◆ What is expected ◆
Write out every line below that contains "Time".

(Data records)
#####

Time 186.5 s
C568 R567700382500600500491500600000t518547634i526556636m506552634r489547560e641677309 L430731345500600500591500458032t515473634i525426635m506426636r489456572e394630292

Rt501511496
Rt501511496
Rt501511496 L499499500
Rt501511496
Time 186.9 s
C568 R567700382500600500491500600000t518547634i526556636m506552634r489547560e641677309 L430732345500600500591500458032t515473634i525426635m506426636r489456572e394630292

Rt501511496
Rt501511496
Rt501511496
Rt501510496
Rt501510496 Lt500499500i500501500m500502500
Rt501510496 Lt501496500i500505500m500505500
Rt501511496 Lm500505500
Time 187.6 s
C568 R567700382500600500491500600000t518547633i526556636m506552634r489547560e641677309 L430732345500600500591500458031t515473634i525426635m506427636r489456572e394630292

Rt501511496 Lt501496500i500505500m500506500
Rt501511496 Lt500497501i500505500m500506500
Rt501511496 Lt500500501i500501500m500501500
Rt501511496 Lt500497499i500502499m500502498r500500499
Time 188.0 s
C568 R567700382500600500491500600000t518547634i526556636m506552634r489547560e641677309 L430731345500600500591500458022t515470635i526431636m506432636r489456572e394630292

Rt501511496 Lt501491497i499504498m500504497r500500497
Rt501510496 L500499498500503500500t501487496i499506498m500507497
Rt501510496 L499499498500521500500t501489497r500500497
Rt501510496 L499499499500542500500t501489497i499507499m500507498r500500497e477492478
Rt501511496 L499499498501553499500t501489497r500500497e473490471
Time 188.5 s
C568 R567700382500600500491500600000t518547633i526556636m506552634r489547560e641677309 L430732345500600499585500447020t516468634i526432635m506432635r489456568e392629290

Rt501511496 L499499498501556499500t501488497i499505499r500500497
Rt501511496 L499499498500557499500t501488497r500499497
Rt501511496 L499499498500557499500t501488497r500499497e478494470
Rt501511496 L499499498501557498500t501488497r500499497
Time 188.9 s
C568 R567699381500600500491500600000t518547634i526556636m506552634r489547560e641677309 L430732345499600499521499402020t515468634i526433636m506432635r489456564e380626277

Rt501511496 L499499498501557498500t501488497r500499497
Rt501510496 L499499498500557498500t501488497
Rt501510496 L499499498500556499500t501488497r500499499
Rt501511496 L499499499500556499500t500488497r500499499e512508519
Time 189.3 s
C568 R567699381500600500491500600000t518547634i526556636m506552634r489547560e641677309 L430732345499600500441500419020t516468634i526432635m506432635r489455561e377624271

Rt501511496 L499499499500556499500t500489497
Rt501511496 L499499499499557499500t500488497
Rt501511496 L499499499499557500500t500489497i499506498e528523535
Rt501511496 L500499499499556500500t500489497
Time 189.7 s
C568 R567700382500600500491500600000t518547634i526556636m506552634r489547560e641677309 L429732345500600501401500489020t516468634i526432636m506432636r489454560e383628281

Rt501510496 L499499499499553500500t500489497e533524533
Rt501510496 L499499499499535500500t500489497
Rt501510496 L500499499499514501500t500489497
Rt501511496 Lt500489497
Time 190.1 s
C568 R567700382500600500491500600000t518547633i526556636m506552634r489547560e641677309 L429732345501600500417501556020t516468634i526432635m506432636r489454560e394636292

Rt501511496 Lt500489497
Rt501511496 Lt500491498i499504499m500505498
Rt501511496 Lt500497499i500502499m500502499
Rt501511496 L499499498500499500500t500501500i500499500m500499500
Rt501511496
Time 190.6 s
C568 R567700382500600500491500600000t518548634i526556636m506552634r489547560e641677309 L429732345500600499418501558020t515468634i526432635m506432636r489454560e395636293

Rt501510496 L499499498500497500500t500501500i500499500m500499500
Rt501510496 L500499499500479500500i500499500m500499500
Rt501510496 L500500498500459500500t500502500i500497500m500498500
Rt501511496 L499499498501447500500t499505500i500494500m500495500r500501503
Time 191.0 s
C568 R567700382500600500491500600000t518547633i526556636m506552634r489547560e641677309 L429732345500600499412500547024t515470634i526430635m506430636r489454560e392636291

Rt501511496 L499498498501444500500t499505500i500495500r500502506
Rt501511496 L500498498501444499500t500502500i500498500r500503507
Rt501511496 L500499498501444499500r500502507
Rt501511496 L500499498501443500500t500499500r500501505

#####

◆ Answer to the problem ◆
Time 186.5 s
Time 186.9 s
Time 187.6 s
Time 188.0 s
Time 188.5 s
Time 188.9 s
Time 189.3 s
Time 189.7 s
Time 190.1 s
Time 190.6 s
Time 191.0 s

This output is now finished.